OpenSearch: [BUG] StackOverflow crash - large regex produced by Discover filter not limited by index.regex_max_length

Describe the bug It seems to possible to crash Opensearch nodes by providing a very large string when attempting to filter on a field value (StackOverflow related to regexp processing). When filtering on a field value, a query containing a ‘suggestions’ aggregation is sent to the cluster in the background before the filter is saved, in order to populate an autocomplete drop down. This aggregation includes a regex which is constructed from taking the large string and suffixing with a “.*” . The resulting regexp does not seem to respect the default index.max_regex_length limit of 1000 - the query is submitted causing an instant crash of nodes.
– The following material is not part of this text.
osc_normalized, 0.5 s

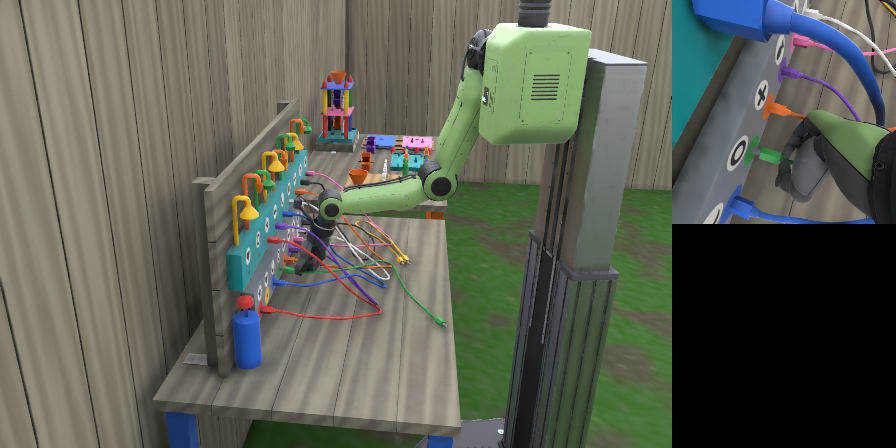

To Reproduce Reproduced using the latest Opensearch Docker images -

{
  "name" : "opensearch-node1",
  "cluster_name" : "opensearch-cluster",
  "cluster_uuid" : "ftk3wyp1RqOa0Yq5SS4ELA",
  "version" : {
    "distribution" : "opensearch",
    "number" : "1.2.4",
    "build_type" : "tar",
    "build_hash" : "e505b10357c03ae8d26d675172402f2f2144ef0f",
    "build_date" : "2022-01-14T03:38:06.881862Z",
    "build_snapshot" : false,
    "lucene_version" : "8.10.1",
    "minimum_wire_compatibility_version" : "6.8.0",
    "minimum_index_compatibility_version" : "6.0.0-beta1"
  },
  "tagline" : "The OpenSearch Project: https://opensearch.org/"
}

load sample data in the dashboard
in the Discover pane, add a Filter , select a Field, select ‘is’ , paste a huge string into the search box - 50k chars will do the trick. The node receiving the query will crash.

Expected behavior Expect that the query will be terminated before being allowed to crash the cluster. The bug is present in some versions of Elasticsearch, but does not appear to be present in the latest version (7.16) . It’s present in 7.10.2 , the last version tracked before the Opensearch split - so it probably needs to be addressed in the Opensearch codebase now. In Elasticsearch 7.16 the following response is returned -

{"_shards":{"total":1,"successful":0,"failed":1,"failures":[{"shard":0,"index":"kibana_sample_data_ecommerce","status":"INTERNAL_SERVER_ERROR","reason":{"type":"broadcast_shard_operation_failed_exception","reason":"java.lang.IllegalArgumentException: input automaton is too large: 1001.......................

Plugins Nothing additional to default plugins (security etc…)

Host/Environment (please complete the following information):

~ ❯❯❯ uname -a
5.4.0-96-generic #109-Ubuntu SMP Wed Jan 12 16:49:16 UTC 2022 x86_64 x86_64 x86_64 GNU/Linux

~ ❯❯❯ lsb_release -a
No LSB modules are available.
Distributor ID: Ubuntu
Description:    Ubuntu 20.04.2 LTS
Release:        20.04
Codename:       focal

About this issue

Original URL
State: closed
Created 2 years ago
Comments: 26 (23 by maintainers)

Most upvoted comments

Apologies @gplechuck for delay on this issue and thank you for sharing the detailed steps for isssue reproduction along with traffic capture. This is very helpful and I can easily reproduce the issue following provided steps.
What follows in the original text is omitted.